An assignment operator is an operator that is used to assign some value to a variable. Like normally in Python, we write “ a = 5 “ to assign value 5 to variable ‘a’. Augmented assignment operators have a special role to play in Python programming. It basically combines the functioning of the arithmetic or bitwise operator with the assignment operator. So assume if we need to add 7 to a variable “a” and assign the result back to “a”, then instead of writing normally as “ a = a + 7 “, we can use the augmented assignment operator and write the expression as “ a += 7 “. Here += has combined the functionality of arithmetic addition and assignment.

So, augmented assignment operators provide a short way to perform a binary operation and assigning results back to one of the operands. The way to write an augmented operator is just to write that binary operator and assignment operator together. In Python, we have several different augmented assignment operators like +=, -=, *=, /=, //=, **=, |=, &=, >>=, <<=, %= and ^=. Let’s see their functioning with the help of some exemplar codes:

1. Addition and Assignment (+=): This operator combines the impact of arithmetic addition and assignment. Here,

 a = a + b can be written as a += b

2. Subtraction and Assignment (-=): This operator combines the impact of subtraction and assignment.  

a = a – b can be written as a -= b

Example:  

3. Multiplication and Assignment (*=): This operator combines the functionality of multiplication and assignment.  

a = a * b can be written as a *= b

4. Division and Assignment (/=): This operator has the combined functionality of division and assignment.  

a = a / b can be written as a /= b

5. Floor Division and Assignment (//=): It performs the functioning of floor division and assignment.  

a = a // b can be written as a //= b

6. Modulo and Assignment (%=): This operator combines the impact of the modulo operator and assignment.  

a = a % b can be written as a %= b

7. Power and Assignment (**=): This operator is equivalent to the power and assignment operator together.  
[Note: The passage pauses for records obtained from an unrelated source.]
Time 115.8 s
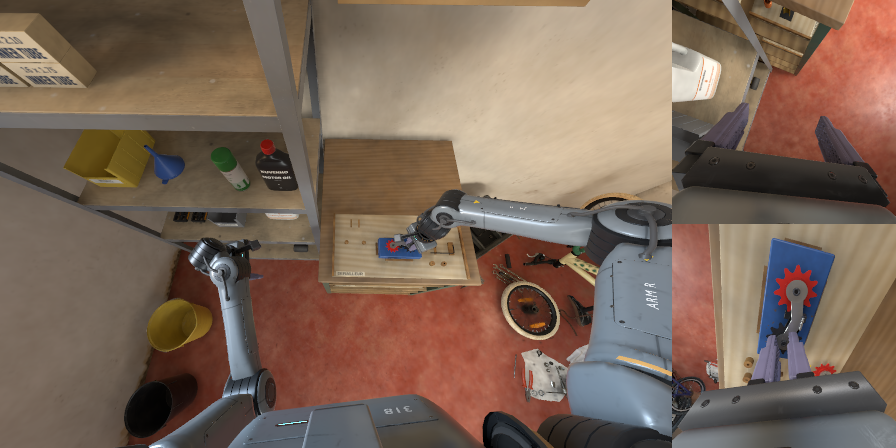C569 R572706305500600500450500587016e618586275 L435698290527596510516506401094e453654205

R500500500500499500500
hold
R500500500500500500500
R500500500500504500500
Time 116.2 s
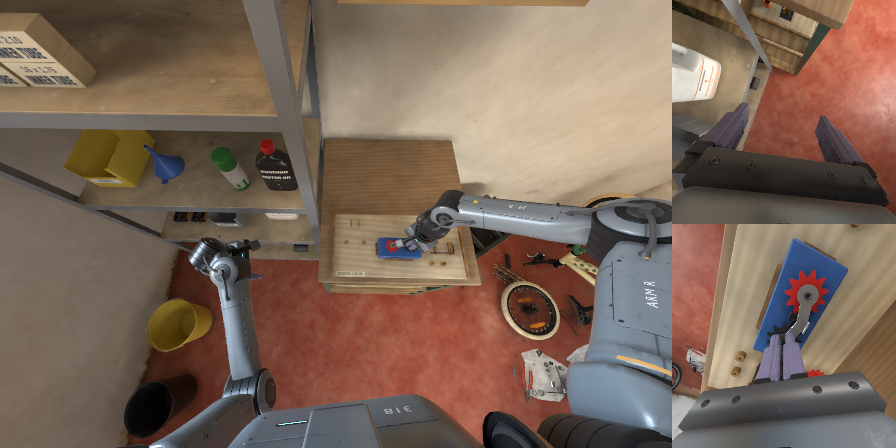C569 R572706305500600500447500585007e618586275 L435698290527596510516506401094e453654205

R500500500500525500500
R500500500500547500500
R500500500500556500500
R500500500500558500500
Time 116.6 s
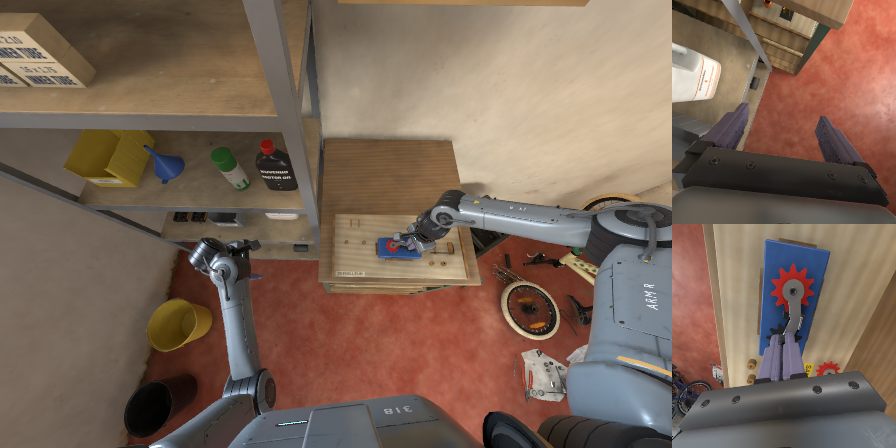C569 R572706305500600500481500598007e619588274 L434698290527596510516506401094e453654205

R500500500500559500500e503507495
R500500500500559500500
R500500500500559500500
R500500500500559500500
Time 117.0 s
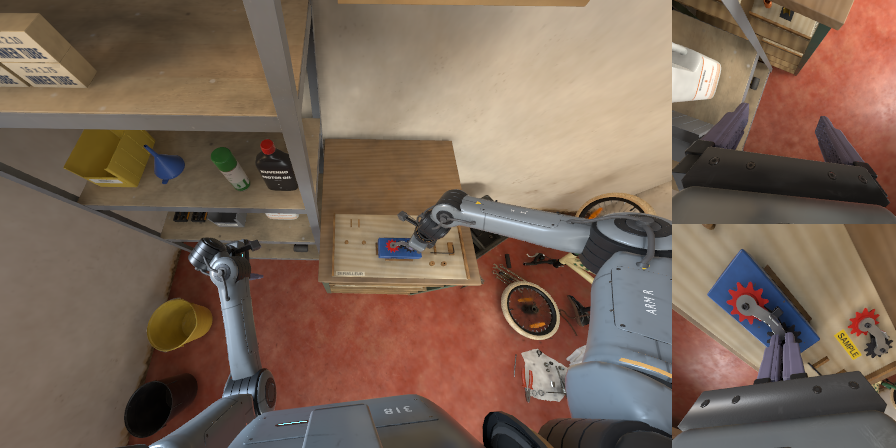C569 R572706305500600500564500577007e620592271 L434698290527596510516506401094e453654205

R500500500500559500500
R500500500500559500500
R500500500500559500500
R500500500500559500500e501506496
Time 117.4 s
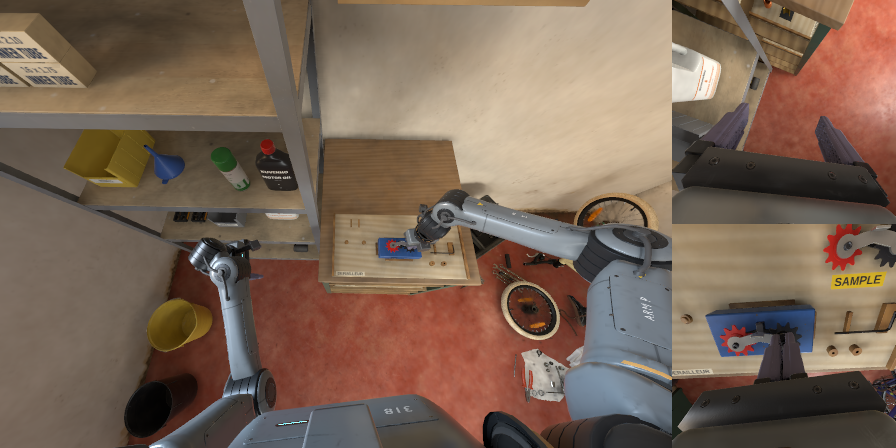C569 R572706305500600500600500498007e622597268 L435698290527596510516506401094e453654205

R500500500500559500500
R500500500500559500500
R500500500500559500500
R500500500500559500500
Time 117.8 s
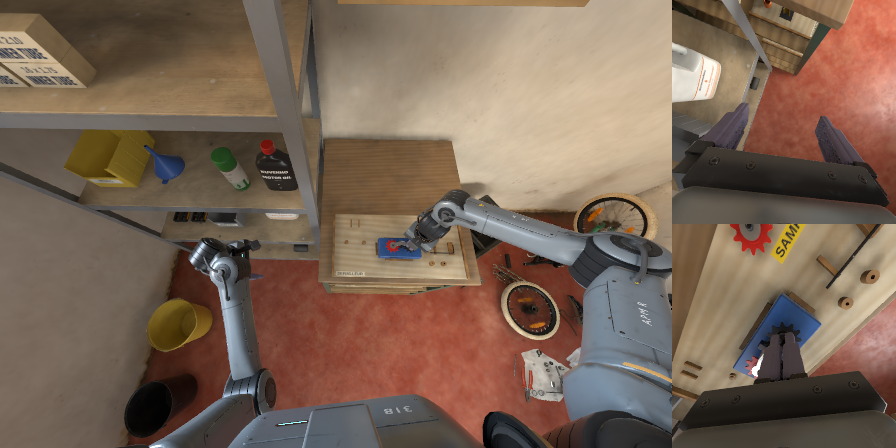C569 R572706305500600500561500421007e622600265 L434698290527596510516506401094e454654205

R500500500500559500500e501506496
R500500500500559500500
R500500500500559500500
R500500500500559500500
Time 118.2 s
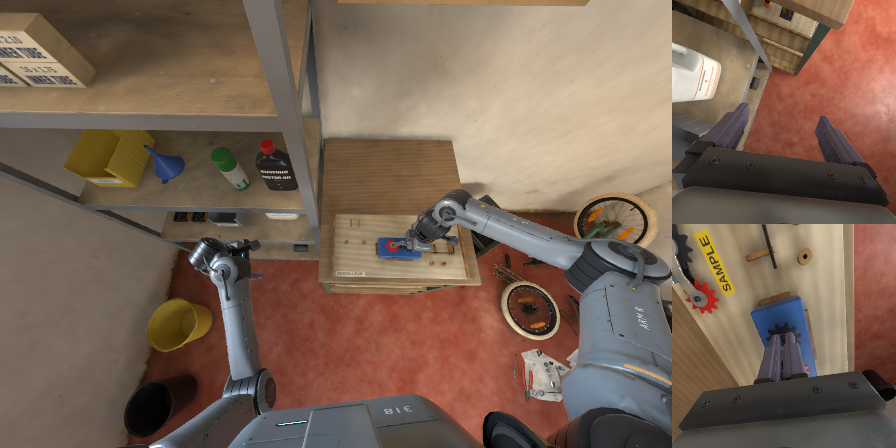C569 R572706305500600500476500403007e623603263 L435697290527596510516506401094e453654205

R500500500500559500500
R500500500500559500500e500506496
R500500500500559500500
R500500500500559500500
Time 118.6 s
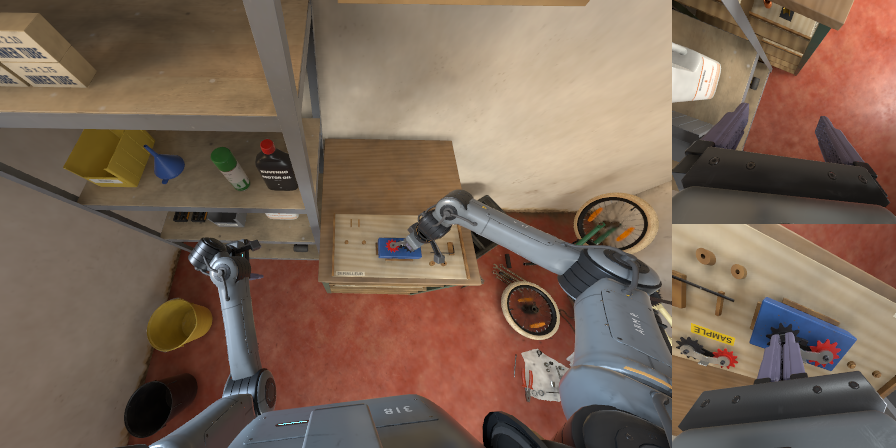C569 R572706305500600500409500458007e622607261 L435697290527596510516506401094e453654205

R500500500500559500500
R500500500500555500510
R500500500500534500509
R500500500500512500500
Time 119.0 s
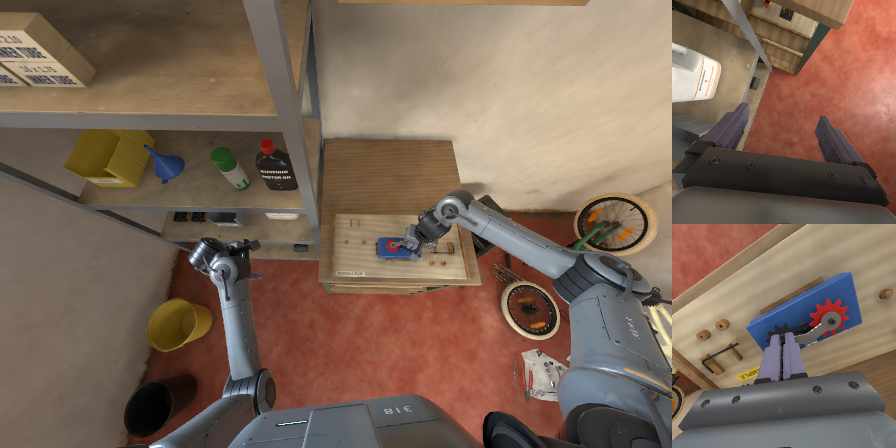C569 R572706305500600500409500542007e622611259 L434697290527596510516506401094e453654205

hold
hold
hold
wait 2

a = a**b can be written as a **= b

8. Bitwise AND & Assignment (&=): This operator combines the impact of the bitwise AND operator and assignment operator. 

a = a & b can be written as a &= b

9. Bitwise OR and Assignment (|=): This operator combines the impact of Bitwise OR and assignment operator.  

a = a | b can be written as a |= b

10. Bitwise XOR and Assignment (^=): This augmented assignment operator combines the functionality of the bitwise XOR operator and assignment operator. 

a = a ^ b can be written as a ^= b

11. Bitwise Left Shift and Assignment (<<=): It puts together the functioning of the bitwise left shift operator and assignment operator.  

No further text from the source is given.